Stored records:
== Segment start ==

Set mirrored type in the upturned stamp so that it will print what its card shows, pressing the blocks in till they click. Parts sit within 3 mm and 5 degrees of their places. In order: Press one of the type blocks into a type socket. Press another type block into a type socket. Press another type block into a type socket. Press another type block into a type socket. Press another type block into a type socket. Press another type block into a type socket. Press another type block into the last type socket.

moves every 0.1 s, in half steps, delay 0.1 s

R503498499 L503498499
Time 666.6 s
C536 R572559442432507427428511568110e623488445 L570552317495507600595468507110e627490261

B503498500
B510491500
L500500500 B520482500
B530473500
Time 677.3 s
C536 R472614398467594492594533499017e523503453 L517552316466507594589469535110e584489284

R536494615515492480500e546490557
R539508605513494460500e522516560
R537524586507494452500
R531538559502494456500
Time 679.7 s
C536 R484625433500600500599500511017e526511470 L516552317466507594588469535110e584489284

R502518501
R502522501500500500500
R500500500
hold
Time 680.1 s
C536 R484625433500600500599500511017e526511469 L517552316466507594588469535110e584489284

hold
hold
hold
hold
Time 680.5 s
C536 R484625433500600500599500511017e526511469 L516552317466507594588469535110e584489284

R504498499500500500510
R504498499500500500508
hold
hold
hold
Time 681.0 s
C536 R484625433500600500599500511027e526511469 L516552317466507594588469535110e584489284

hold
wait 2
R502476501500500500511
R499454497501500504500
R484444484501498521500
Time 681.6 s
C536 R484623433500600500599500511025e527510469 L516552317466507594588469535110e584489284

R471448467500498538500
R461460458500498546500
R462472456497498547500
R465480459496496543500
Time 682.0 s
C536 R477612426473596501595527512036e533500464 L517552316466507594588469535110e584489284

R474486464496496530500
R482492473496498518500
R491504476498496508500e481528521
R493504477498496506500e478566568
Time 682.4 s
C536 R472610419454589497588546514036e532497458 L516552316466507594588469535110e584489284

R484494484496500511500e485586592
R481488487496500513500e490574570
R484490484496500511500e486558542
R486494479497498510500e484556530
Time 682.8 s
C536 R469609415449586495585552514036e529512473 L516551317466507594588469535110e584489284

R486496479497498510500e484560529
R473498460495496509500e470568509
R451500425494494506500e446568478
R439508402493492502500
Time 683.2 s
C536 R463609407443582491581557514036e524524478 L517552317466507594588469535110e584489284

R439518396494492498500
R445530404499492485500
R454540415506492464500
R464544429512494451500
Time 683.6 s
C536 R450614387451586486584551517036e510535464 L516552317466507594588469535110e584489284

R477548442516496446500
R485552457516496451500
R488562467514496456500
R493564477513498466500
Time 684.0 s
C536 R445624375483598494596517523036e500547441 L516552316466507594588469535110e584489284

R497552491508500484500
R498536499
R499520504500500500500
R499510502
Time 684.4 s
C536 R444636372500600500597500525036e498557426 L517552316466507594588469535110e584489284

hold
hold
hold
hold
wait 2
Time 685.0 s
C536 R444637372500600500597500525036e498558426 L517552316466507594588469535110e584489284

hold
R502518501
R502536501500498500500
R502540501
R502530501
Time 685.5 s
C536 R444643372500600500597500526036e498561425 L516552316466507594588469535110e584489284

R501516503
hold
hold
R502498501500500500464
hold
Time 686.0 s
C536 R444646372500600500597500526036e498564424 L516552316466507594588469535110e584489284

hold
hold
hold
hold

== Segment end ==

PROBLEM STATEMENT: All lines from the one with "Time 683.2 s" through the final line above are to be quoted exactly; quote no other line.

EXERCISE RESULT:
Time 683.2 s
C536 R463609407443582491581557514036e524524478 L517552317466507594588469535110e584489284

R439518396494492498500
R445530404499492485500
R454540415506492464500
R464544429512494451500
Time 683.6 s
C536 R450614387451586486584551517036e510535464 L516552317466507594588469535110e584489284

R477548442516496446500
R485552457516496451500
R488562467514496456500
R493564477513498466500
Time 684.0 s
C536 R445624375483598494596517523036e500547441 L516552316466507594588469535110e584489284

R497552491508500484500
R498536499
R499520504500500500500
R499510502
Time 684.4 s
C536 R444636372500600500597500525036e498557426 L517552316466507594588469535110e584489284

hold
hold
hold
hold
wait 2
Time 685.0 s
C536 R444637372500600500597500525036e498558426 L517552316466507594588469535110e584489284

hold
R502518501
R502536501500498500500
R502540501
R502530501
Time 685.5 s
C536 R444643372500600500597500526036e498561425 L516552316466507594588469535110e584489284

R501516503
hold
hold
R502498501500500500464
hold
Time 686.0 s
C536 R444646372500600500597500526036e498564424 L516552316466507594588469535110e584489284

hold
hold
hold
hold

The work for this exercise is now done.